Many commercial leases run in 5-year increments with 2 5 year auto-renewals and a 90-180 day window in which to exercise the opt-out of auto-renewal. That window is often not set to end coincident with the end of the lease term for obvious reasons.
My favorite trick by various German service providers is impossibility to cancel. Like literally it's impossible. You cancel, you show deregistration from current address but they say "rejected, you can still use our service at the new address". Got fuck yourself and rot in hell.
I wonder if they'll accept registration forms foreign countries, e.g. of "Herr Muller is now a resident of Timbuktu"...
Or apparently it's possible to deregister moving to a foreign country with "address unknown", but I guess it'd have to be plausible when you claim "Oh I'm going to cycle around the world for 5 years"...
“Deutsche Bahn, the fully state owned railway company, is a well liked company”.
Eh, nope. It’s a horribly mismanaged entity with permanent delays, bad service and outrageous pricing…
Sorry, I have a hard time holding back my sarcasm when writing while being annoyed, I thought the link to the 1.2 trust pilot rating gave it away.
As this was mostly written as anger management, the writing is pretty poor. :)
Don't worry, some of us got it.

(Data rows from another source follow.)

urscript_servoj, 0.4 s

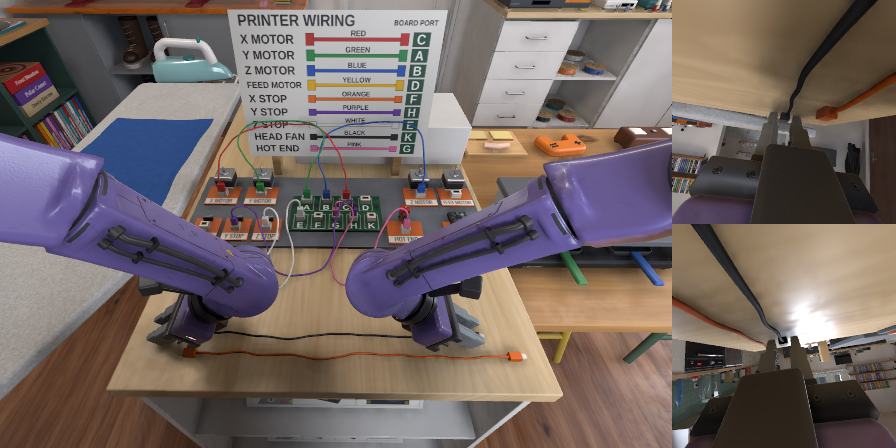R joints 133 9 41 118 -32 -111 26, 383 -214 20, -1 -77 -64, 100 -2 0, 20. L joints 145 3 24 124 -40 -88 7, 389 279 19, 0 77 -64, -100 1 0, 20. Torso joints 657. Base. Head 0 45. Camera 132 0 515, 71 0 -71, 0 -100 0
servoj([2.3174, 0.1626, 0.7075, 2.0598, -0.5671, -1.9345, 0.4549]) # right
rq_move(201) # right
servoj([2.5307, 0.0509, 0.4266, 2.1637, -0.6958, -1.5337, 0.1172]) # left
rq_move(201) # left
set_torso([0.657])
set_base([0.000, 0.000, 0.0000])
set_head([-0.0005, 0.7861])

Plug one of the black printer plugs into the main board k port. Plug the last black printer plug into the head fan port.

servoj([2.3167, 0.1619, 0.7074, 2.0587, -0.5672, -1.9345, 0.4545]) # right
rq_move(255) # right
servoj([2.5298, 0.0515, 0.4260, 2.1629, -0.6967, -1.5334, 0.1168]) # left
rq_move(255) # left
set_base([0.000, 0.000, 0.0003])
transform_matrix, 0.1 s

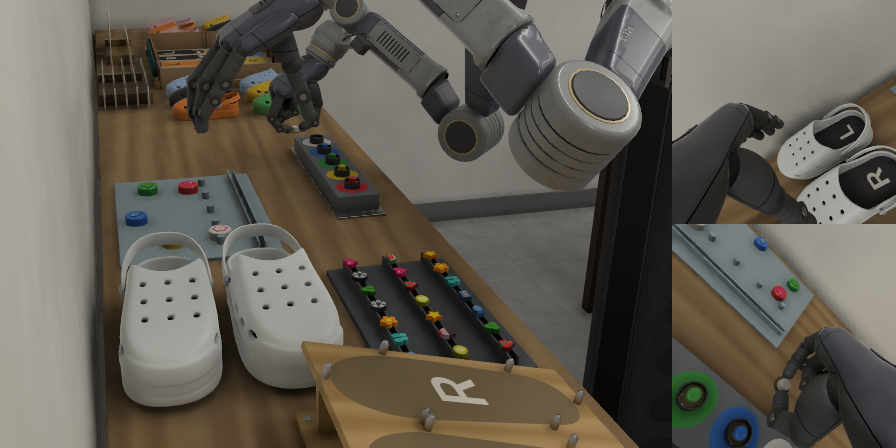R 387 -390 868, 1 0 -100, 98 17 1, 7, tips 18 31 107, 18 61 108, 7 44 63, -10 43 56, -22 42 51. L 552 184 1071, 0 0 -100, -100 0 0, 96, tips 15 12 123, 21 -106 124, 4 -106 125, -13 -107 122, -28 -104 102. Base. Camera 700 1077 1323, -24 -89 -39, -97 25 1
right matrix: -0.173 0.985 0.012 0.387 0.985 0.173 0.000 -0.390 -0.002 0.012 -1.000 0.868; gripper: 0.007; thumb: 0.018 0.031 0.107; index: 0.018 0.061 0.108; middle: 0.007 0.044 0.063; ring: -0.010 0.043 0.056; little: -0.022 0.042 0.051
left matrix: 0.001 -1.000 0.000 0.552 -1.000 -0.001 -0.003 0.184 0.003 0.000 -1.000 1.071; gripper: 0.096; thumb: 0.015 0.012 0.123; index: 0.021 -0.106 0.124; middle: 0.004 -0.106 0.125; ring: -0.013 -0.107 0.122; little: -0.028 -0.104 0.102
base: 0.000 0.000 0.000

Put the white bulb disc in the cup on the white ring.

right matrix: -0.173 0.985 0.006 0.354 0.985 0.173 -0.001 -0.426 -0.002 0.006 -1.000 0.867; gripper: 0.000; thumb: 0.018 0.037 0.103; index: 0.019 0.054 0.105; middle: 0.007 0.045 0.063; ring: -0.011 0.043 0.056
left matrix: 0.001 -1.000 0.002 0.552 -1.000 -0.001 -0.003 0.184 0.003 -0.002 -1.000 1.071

That part made me chuckle.
Yes, plus the rest of the article makes it clear this link was done in sarcasm.
All is clear; I enjoyed that bit :)
>I thought the link to the 1.2 trust pilot rating gave it away.
It did. Worry not.
It wasn’t you, the sarcasm was obvious.
Germans generally don’t understand sarcasm, written or spoken.
Poe's law
how can you not get this joke and sarcasm lol
I recall I was once on a Deutsche Bahn train, it was delayed more than an hour (not that I cared I wasn't in a rush). One worker came around handing out envelopes, since everyone was entitled to a partial refund, I had to sign it, and then mail it back to them? What the fuck? Not even Hitler would've allowed this
It's an automated process nowadays if you purchase your tickets via their app. (Which in turn acts as KYC and makes it impossible to travel anonymously.)
This was fixed just a couple of years ago. (Not the delays, but at least the refund process was streamlined.)
Does a worker now hand out envelopes filled with cash?